My blog is not to help survivors recover, it is to have the 10 million yearly stroke survivors light fires underneath their doctors, stroke hospitals and stroke researchers to get stroke solved. 100% recovery. The stroke medical world is completely failing at that goal, they don't even have it as a goal. Shortly after getting out of the hospital and getting NO information on the process or protocols of stroke rehabilitation and recovery I started searching on the internet and found that no other survivor received useful information. This is an attempt to cover all stroke rehabilitation information that should be readily available to survivors so they can talk with informed knowledge to their medical staff. It lays out what needs to be done to get stroke survivors closer to 100% recovery. It's quite disgusting that this information is not available from every stroke association and doctors group.

Friday, December 16, 2011

Length of stay benchmarks for inpatient rehabilitation after stroke

From Canada but my reading of it does not inspire confidence. I didn't see any mention of using the MRI/CT scans to identify a damage diagnosis and no mention of using direct patient outcomes.

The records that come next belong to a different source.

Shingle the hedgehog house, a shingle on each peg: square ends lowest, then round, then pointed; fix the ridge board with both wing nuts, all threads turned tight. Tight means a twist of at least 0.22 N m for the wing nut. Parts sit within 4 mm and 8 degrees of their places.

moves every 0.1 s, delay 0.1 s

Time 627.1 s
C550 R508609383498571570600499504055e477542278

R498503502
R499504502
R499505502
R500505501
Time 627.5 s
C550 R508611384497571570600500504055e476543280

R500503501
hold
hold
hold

Unless we as survivors get involved in these the end result will not be useful for our recovery(I refuse to use the term compensation).

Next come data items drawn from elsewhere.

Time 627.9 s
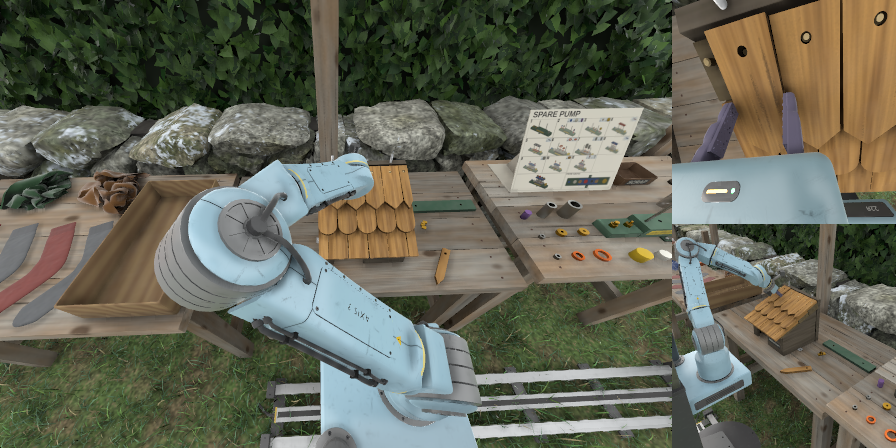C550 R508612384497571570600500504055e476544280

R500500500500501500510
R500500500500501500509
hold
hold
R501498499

http://informahealthcare.com/doi/abs/10.3109/09638288.2011.631681
Purpose: In Canada, no standardized benchmarks for length of stay (LOS) have been established for post-stroke inpatient rehabilitation. This paper describes the development of a severity specific median length of stay benchmarking strategy, assessment of its impact after one year of implementation in a Canadian rehabilitation hospital, and establishment of updated benchmarks that may be useful for comparison with other facilities across Canada. Method: Patient data were retrospectively assessed for all patients admitted to a single post-acute stroke rehabilitation unit in Ontario, Canada between April 2005 and March 2008. Rehabilitation Patient Groups (RPGs) were used to establish stratified median length of stay benchmarks for each group that were incorporated into team rounds beginning in October 2009. Benchmark impact was assessed using mean LOS, FIM® gain, and discharge destination for each RPG group, collected prospectively for one year, compared against similar information from the previous calendar year. Benchmarks were then adjusted accordingly for future use. Results: Between October 2009 and September 2010, a significant reduction in average LOS was noted compared to the previous year (35.3 vs. 41.2 days; p < 0.05). Reductions in LOS were noted in each RPG group including statistically significant reductions in 4 of the 7 groups. As intended, reductions in LOS were achieved with no significant reduction in mean FIM® gain or proportion of patients discharged home compared to the previous year. Adjusted benchmarks for LOS ranged from 13 to 48 days depending on the RPG group. Conclusions: After a single year of implementation, severity specific benchmarks helped the rehabilitation team reduce LOS while maintaining the same levels of functional gain and achieving the same rate of discharge to the community.
Implications for Rehabilitation
  • Efficient post-stroke rehabilitation can help to improve patient outcomes and reduce the financial burden placed on the healthcare system.
  • Yet, unnecessarily long lengths of stay in rehabilitation are not in the best interest of the patient and act to increase the cost of care.
  • This study illustrates how a length of stay benchmarking system can help to promote efficiency in post-stroke rehabilitation and reduce the cost of care without negatively impacting patient recovery.